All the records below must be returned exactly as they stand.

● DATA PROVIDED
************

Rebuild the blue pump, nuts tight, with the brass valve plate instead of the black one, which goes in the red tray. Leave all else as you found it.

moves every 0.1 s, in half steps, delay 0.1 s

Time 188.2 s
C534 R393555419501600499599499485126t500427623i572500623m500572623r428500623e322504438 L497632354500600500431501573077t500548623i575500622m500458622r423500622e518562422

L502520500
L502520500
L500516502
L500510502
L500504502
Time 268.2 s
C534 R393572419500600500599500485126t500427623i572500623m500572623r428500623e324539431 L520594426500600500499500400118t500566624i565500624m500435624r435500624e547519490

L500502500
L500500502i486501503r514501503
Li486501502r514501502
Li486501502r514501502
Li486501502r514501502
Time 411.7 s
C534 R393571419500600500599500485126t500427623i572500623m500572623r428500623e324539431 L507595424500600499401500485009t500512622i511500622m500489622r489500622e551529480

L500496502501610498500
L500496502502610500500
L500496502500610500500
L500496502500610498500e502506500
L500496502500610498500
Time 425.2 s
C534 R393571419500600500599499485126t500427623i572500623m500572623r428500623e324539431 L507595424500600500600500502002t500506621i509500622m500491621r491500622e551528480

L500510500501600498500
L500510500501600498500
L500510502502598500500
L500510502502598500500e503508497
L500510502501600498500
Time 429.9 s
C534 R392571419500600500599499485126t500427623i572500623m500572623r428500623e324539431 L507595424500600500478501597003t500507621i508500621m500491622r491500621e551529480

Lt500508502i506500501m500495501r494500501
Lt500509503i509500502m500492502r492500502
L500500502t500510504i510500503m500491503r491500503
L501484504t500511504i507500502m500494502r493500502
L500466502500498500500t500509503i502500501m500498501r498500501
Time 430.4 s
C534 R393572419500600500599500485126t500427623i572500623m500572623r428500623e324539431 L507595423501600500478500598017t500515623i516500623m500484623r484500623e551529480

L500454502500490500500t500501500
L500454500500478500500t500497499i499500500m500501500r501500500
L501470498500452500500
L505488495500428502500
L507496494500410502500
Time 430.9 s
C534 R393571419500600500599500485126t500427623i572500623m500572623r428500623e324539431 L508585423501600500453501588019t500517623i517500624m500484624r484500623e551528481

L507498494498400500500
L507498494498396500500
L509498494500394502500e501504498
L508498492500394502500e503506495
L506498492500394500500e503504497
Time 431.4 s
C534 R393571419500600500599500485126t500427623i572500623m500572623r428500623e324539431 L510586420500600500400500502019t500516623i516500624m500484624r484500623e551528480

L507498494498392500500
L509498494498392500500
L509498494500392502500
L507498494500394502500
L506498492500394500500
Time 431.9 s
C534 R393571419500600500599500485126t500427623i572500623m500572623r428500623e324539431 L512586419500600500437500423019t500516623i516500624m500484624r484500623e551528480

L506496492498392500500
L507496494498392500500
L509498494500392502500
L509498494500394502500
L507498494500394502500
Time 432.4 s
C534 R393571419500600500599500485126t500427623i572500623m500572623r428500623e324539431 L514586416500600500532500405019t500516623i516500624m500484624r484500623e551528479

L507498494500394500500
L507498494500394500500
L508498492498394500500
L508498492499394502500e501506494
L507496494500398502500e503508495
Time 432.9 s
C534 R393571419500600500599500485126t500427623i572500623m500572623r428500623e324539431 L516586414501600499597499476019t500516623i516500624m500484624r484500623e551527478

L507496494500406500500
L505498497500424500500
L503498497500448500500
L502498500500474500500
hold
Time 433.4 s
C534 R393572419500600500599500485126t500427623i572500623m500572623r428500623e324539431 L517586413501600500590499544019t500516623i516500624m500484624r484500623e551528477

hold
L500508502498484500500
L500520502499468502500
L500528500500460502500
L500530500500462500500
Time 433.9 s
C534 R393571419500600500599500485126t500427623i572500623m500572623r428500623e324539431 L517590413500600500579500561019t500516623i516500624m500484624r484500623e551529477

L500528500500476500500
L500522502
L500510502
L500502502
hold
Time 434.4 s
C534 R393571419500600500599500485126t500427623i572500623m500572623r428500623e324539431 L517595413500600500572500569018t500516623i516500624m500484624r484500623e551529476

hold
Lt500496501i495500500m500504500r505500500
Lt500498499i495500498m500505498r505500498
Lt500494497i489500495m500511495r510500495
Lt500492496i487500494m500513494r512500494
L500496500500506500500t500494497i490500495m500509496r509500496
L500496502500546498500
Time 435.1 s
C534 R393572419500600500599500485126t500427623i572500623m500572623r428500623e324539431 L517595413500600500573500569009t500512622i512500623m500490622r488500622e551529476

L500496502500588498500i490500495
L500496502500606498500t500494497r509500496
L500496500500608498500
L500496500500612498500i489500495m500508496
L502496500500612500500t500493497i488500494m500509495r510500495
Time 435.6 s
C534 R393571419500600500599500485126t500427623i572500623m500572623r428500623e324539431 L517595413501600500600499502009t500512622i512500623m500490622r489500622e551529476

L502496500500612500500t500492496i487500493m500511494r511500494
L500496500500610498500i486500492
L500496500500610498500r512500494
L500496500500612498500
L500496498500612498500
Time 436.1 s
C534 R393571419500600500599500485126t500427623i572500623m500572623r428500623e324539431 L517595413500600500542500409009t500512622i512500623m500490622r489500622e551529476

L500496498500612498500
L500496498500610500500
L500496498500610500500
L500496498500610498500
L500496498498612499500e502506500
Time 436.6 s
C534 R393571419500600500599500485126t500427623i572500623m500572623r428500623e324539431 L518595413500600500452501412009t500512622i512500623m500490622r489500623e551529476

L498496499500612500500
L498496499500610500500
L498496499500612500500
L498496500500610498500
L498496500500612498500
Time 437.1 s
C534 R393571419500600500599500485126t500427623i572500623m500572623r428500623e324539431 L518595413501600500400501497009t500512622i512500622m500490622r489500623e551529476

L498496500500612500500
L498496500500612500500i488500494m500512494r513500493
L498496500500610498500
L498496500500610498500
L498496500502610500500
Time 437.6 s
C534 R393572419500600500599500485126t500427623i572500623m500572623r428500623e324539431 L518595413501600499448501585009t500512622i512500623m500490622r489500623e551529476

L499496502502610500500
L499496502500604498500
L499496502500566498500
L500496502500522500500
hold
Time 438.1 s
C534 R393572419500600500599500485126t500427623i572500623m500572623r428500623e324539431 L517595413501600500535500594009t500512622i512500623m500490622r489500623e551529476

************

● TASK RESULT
Rebuild the blue pump, nuts tight, with the brass valve plate instead of the black one, which goes in the red tray. Leave all else as you found it.

moves every 0.1 s, in half steps, delay 0.1 s

Time 188.2 s
C534 R393555419501600499599499485126t500427623i572500623m500572623r428500623e322504438 L497632354500600500431501573077t500548623i575500622m500458622r423500622e518562422

L502520500
L502520500
L500516502
L500510502
L500504502
Time 268.2 s
C534 R393572419500600500599500485126t500427623i572500623m500572623r428500623e324539431 L520594426500600500499500400118t500566624i565500624m500435624r435500624e547519490

L500502500
L500500502i486501503r514501503
Li486501502r514501502
Li486501502r514501502
Li486501502r514501502
Time 411.7 s
C534 R393571419500600500599500485126t500427623i572500623m500572623r428500623e324539431 L507595424500600499401500485009t500512622i511500622m500489622r489500622e551529480

L500496502501610498500
L500496502502610500500
L500496502500610500500
L500496502500610498500e502506500
L500496502500610498500
Time 425.2 s
C534 R393571419500600500599499485126t500427623i572500623m500572623r428500623e324539431 L507595424500600500600500502002t500506621i509500622m500491621r491500622e551528480

L500510500501600498500
L500510500501600498500
L500510502502598500500
L500510502502598500500e503508497
L500510502501600498500
Time 429.9 s
C534 R392571419500600500599499485126t500427623i572500623m500572623r428500623e324539431 L507595424500600500478501597003t500507621i508500621m500491622r491500621e551529480

Lt500508502i506500501m500495501r494500501
Lt500509503i509500502m500492502r492500502
L500500502t500510504i510500503m500491503r491500503
L501484504t500511504i507500502m500494502r493500502
L500466502500498500500t500509503i502500501m500498501r498500501
Time 430.4 s
C534 R393572419500600500599500485126t500427623i572500623m500572623r428500623e324539431 L507595423501600500478500598017t500515623i516500623m500484623r484500623e551529480

L500454502500490500500t500501500
L500454500500478500500t500497499i499500500m500501500r501500500
L501470498500452500500
L505488495500428502500
L507496494500410502500
Time 430.9 s
C534 R393571419500600500599500485126t500427623i572500623m500572623r428500623e324539431 L508585423501600500453501588019t500517623i517500624m500484624r484500623e551528481

L507498494498400500500
L507498494498396500500
L509498494500394502500e501504498
L508498492500394502500e503506495
L506498492500394500500e503504497
Time 431.4 s
C534 R393571419500600500599500485126t500427623i572500623m500572623r428500623e324539431 L510586420500600500400500502019t500516623i516500624m500484624r484500623e551528480

L507498494498392500500
L509498494498392500500
L509498494500392502500
L507498494500394502500
L506498492500394500500
Time 431.9 s
C534 R393571419500600500599500485126t500427623i572500623m500572623r428500623e324539431 L512586419500600500437500423019t500516623i516500624m500484624r484500623e551528480

L506496492498392500500
L507496494498392500500
L509498494500392502500
L509498494500394502500
L507498494500394502500
Time 432.4 s
C534 R393571419500600500599500485126t500427623i572500623m500572623r428500623e324539431 L514586416500600500532500405019t500516623i516500624m500484624r484500623e551528479

L507498494500394500500
L507498494500394500500
L508498492498394500500
L508498492499394502500e501506494
L507496494500398502500e503508495
Time 432.9 s
C534 R393571419500600500599500485126t500427623i572500623m500572623r428500623e324539431 L516586414501600499597499476019t500516623i516500624m500484624r484500623e551527478

L507496494500406500500
L505498497500424500500
L503498497500448500500
L502498500500474500500
hold
Time 433.4 s
C534 R393572419500600500599500485126t500427623i572500623m500572623r428500623e324539431 L517586413501600500590499544019t500516623i516500624m500484624r484500623e551528477

hold
L500508502498484500500
L500520502499468502500
L500528500500460502500
L500530500500462500500
Time 433.9 s
C534 R393571419500600500599500485126t500427623i572500623m500572623r428500623e324539431 L517590413500600500579500561019t500516623i516500624m500484624r484500623e551529477

L500528500500476500500
L500522502
L500510502
L500502502
hold
Time 434.4 s
C534 R393571419500600500599500485126t500427623i572500623m500572623r428500623e324539431 L517595413500600500572500569018t500516623i516500624m500484624r484500623e551529476

hold
Lt500496501i495500500m500504500r505500500
Lt500498499i495500498m500505498r505500498
Lt500494497i489500495m500511495r510500495
Lt500492496i487500494m500513494r512500494
L500496500500506500500t500494497i490500495m500509496r509500496
L500496502500546498500
Time 435.1 s
C534 R393572419500600500599500485126t500427623i572500623m500572623r428500623e324539431 L517595413500600500573500569009t500512622i512500623m500490622r488500622e551529476

L500496502500588498500i490500495
L500496502500606498500t500494497r509500496
L500496500500608498500
L500496500500612498500i489500495m500508496
L502496500500612500500t500493497i488500494m500509495r510500495
Time 435.6 s
C534 R393571419500600500599500485126t500427623i572500623m500572623r428500623e324539431 L517595413501600500600499502009t500512622i512500623m500490622r489500622e551529476

L502496500500612500500t500492496i487500493m500511494r511500494
L500496500500610498500i486500492
L500496500500610498500r512500494
L500496500500612498500
L500496498500612498500
Time 436.1 s
C534 R393571419500600500599500485126t500427623i572500623m500572623r428500623e324539431 L517595413500600500542500409009t500512622i512500623m500490622r489500622e551529476

L500496498500612498500
L500496498500610500500
L500496498500610500500
L500496498500610498500
L500496498498612499500e502506500
Time 436.6 s
C534 R393571419500600500599500485126t500427623i572500623m500572623r428500623e324539431 L518595413500600500452501412009t500512622i512500623m500490622r489500623e551529476

L498496499500612500500
L498496499500610500500
L498496499500612500500
L498496500500610498500
L498496500500612498500
Time 437.1 s
C534 R393571419500600500599500485126t500427623i572500623m500572623r428500623e324539431 L518595413501600500400501497009t500512622i512500622m500490622r489500623e551529476

L498496500500612500500
L498496500500612500500i488500494m500512494r513500493
L498496500500610498500
L498496500500610498500
L498496500502610500500
Time 437.6 s
C534 R393572419500600500599500485126t500427623i572500623m500572623r428500623e324539431 L518595413501600499448501585009t500512622i512500623m500490622r489500623e551529476

L499496502502610500500
L499496502500604498500
L499496502500566498500
L500496502500522500500
hold
Time 438.1 s
C534 R393572419500600500599500485126t500427623i572500623m500572623r428500623e324539431 L517595413501600500535500594009t500512622i512500623m500490622r489500623e551529476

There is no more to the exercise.